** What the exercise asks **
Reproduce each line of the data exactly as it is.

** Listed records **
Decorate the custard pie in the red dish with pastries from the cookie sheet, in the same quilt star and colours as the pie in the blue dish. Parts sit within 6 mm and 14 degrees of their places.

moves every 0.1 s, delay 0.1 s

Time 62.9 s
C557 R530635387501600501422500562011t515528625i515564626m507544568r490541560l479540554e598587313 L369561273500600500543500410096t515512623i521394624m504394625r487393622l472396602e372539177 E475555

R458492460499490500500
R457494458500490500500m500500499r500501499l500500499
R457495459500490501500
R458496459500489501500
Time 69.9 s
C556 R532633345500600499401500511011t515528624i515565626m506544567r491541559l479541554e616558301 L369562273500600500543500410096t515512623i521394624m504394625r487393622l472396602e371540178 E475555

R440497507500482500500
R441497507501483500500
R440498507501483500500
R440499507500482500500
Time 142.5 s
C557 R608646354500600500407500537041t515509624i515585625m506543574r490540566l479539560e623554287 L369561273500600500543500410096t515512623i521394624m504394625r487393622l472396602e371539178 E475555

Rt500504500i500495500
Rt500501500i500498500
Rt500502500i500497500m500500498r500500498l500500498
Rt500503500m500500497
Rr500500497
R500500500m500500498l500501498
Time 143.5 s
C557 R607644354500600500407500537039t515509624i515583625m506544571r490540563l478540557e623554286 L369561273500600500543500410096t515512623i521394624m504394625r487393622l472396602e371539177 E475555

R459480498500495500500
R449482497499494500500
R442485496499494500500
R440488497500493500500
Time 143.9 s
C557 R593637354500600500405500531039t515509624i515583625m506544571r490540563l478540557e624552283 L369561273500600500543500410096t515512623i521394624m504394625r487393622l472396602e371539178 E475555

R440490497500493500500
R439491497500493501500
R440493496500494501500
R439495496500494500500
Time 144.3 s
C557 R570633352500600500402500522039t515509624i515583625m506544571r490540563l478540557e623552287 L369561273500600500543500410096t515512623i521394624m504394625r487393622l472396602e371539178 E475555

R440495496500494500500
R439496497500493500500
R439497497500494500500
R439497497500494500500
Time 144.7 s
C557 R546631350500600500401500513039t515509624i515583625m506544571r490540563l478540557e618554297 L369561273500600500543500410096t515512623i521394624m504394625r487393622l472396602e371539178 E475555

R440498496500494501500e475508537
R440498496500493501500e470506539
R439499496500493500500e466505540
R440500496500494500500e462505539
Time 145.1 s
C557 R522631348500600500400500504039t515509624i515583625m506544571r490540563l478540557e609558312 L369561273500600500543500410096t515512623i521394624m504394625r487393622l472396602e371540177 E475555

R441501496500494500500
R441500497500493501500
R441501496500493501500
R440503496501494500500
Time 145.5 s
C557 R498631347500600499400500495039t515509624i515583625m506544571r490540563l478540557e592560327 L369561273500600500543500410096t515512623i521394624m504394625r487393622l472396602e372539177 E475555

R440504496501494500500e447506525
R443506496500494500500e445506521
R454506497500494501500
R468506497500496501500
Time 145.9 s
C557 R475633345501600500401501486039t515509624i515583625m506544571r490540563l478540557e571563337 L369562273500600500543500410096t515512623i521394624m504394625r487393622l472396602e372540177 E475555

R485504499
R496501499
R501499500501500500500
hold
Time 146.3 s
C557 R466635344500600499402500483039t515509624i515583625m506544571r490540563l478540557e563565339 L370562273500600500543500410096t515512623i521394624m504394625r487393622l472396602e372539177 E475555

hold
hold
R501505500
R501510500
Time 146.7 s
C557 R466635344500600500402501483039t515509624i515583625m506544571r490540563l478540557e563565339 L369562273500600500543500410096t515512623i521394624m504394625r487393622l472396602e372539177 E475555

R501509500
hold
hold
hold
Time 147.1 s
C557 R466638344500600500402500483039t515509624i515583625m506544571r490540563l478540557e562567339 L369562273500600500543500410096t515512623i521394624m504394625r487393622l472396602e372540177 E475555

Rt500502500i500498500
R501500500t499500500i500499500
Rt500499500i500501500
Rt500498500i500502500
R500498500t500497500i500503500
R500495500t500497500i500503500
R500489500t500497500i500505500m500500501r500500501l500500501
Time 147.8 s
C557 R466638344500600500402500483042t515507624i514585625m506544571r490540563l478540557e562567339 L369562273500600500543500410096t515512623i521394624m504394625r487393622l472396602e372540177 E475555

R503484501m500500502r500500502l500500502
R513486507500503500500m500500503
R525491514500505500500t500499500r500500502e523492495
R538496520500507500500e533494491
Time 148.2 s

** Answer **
Decorate the custard pie in the red dish with pastries from the cookie sheet, in the same quilt star and colours as the pie in the blue dish. Parts sit within 6 mm and 14 degrees of their places.

moves every 0.1 s, delay 0.1 s

Time 62.9 s
C557 R530635387501600501422500562011t515528625i515564626m507544568r490541560l479540554e598587313 L369561273500600500543500410096t515512623i521394624m504394625r487393622l472396602e372539177 E475555

R458492460499490500500
R457494458500490500500m500500499r500501499l500500499
R457495459500490501500
R458496459500489501500
Time 69.9 s
C556 R532633345500600499401500511011t515528624i515565626m506544567r491541559l479541554e616558301 L369562273500600500543500410096t515512623i521394624m504394625r487393622l472396602e371540178 E475555

R440497507500482500500
R441497507501483500500
R440498507501483500500
R440499507500482500500
Time 142.5 s
C557 R608646354500600500407500537041t515509624i515585625m506543574r490540566l479539560e623554287 L369561273500600500543500410096t515512623i521394624m504394625r487393622l472396602e371539178 E475555

Rt500504500i500495500
Rt500501500i500498500
Rt500502500i500497500m500500498r500500498l500500498
Rt500503500m500500497
Rr500500497
R500500500m500500498l500501498
Time 143.5 s
C557 R607644354500600500407500537039t515509624i515583625m506544571r490540563l478540557e623554286 L369561273500600500543500410096t515512623i521394624m504394625r487393622l472396602e371539177 E475555

R459480498500495500500
R449482497499494500500
R442485496499494500500
R440488497500493500500
Time 143.9 s
C557 R593637354500600500405500531039t515509624i515583625m506544571r490540563l478540557e624552283 L369561273500600500543500410096t515512623i521394624m504394625r487393622l472396602e371539178 E475555

R440490497500493500500
R439491497500493501500
R440493496500494501500
R439495496500494500500
Time 144.3 s
C557 R570633352500600500402500522039t515509624i515583625m506544571r490540563l478540557e623552287 L369561273500600500543500410096t515512623i521394624m504394625r487393622l472396602e371539178 E475555

R440495496500494500500
R439496497500493500500
R439497497500494500500
R439497497500494500500
Time 144.7 s
C557 R546631350500600500401500513039t515509624i515583625m506544571r490540563l478540557e618554297 L369561273500600500543500410096t515512623i521394624m504394625r487393622l472396602e371539178 E475555

R440498496500494501500e475508537
R440498496500493501500e470506539
R439499496500493500500e466505540
R440500496500494500500e462505539
Time 145.1 s
C557 R522631348500600500400500504039t515509624i515583625m506544571r490540563l478540557e609558312 L369561273500600500543500410096t515512623i521394624m504394625r487393622l472396602e371540177 E475555

R441501496500494500500
R441500497500493501500
R441501496500493501500
R440503496501494500500
Time 145.5 s
C557 R498631347500600499400500495039t515509624i515583625m506544571r490540563l478540557e592560327 L369561273500600500543500410096t515512623i521394624m504394625r487393622l472396602e372539177 E475555

R440504496501494500500e447506525
R443506496500494500500e445506521
R454506497500494501500
R468506497500496501500
Time 145.9 s
C557 R475633345501600500401501486039t515509624i515583625m506544571r490540563l478540557e571563337 L369562273500600500543500410096t515512623i521394624m504394625r487393622l472396602e372540177 E475555

R485504499
R496501499
R501499500501500500500
hold
Time 146.3 s
C557 R466635344500600499402500483039t515509624i515583625m506544571r490540563l478540557e563565339 L370562273500600500543500410096t515512623i521394624m504394625r487393622l472396602e372539177 E475555

hold
hold
R501505500
R501510500
Time 146.7 s
C557 R466635344500600500402501483039t515509624i515583625m506544571r490540563l478540557e563565339 L369562273500600500543500410096t515512623i521394624m504394625r487393622l472396602e372539177 E475555

R501509500
hold
hold
hold
Time 147.1 s
C557 R466638344500600500402500483039t515509624i515583625m506544571r490540563l478540557e562567339 L369562273500600500543500410096t515512623i521394624m504394625r487393622l472396602e372540177 E475555

Rt500502500i500498500
R501500500t499500500i500499500
Rt500499500i500501500
Rt500498500i500502500
R500498500t500497500i500503500
R500495500t500497500i500503500
R500489500t500497500i500505500m500500501r500500501l500500501
Time 147.8 s
C557 R466638344500600500402500483042t515507624i514585625m506544571r490540563l478540557e562567339 L369562273500600500543500410096t515512623i521394624m504394625r487393622l472396602e372540177 E475555

R503484501m500500502r500500502l500500502
R513486507500503500500m500500503
R525491514500505500500t500499500r500500502e523492495
R538496520500507500500e533494491
Time 148.2 s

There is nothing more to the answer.